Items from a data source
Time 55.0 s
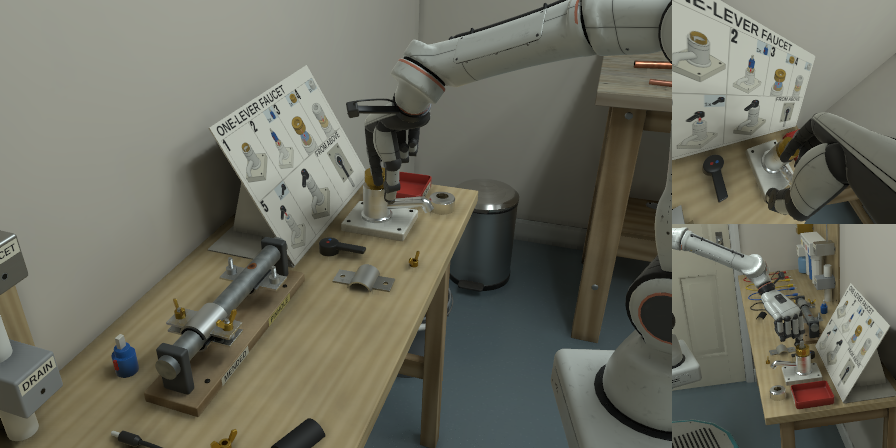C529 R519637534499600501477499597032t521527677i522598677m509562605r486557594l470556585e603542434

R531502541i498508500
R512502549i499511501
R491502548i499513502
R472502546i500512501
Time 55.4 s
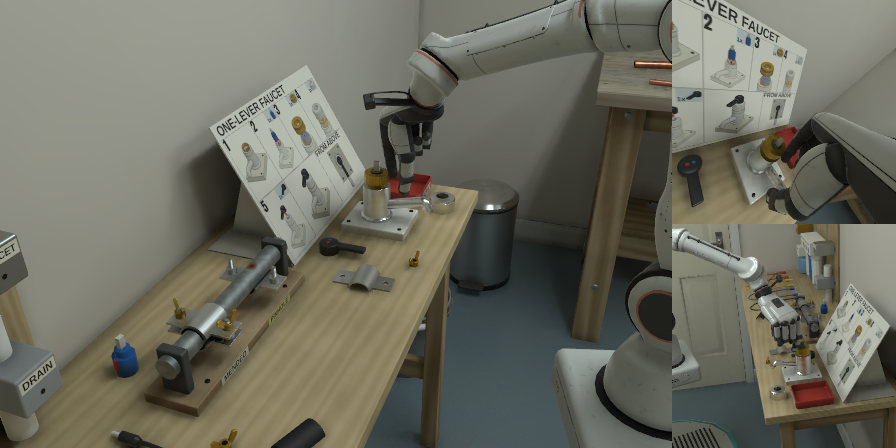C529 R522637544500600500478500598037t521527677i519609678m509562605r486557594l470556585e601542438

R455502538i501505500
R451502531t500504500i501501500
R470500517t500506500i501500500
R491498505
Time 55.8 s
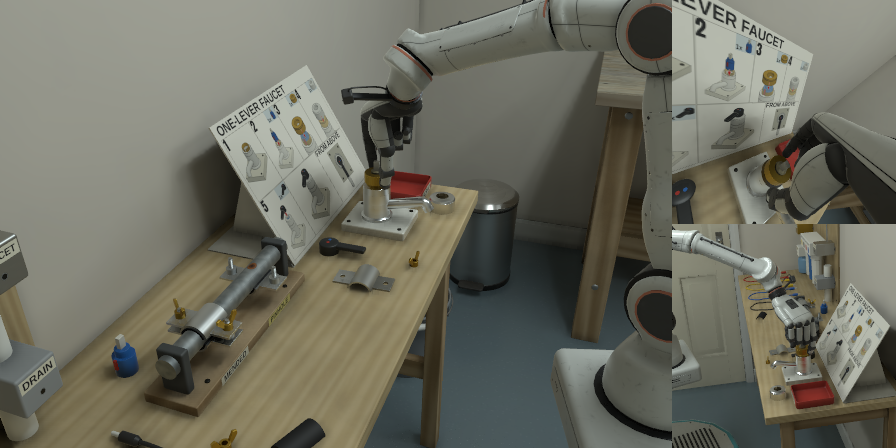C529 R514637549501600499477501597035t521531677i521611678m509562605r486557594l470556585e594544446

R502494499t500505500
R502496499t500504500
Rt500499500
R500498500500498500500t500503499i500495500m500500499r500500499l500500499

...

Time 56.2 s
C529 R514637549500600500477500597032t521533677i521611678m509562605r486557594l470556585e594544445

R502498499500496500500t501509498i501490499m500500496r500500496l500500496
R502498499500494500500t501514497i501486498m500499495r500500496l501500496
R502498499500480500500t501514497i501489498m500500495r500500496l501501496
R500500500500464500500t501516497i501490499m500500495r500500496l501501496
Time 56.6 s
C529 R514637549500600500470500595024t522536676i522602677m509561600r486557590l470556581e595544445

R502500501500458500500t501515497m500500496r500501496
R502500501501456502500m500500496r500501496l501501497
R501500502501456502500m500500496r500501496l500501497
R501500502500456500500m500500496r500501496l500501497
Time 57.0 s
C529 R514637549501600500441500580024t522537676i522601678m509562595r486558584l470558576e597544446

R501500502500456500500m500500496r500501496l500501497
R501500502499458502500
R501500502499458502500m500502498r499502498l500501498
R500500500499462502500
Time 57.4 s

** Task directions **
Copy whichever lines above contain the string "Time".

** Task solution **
Time 55.0 s
Time 55.4 s
Time 55.8 s
Time 56.2 s
Time 56.6 s
Time 57.0 s
Time 57.4 s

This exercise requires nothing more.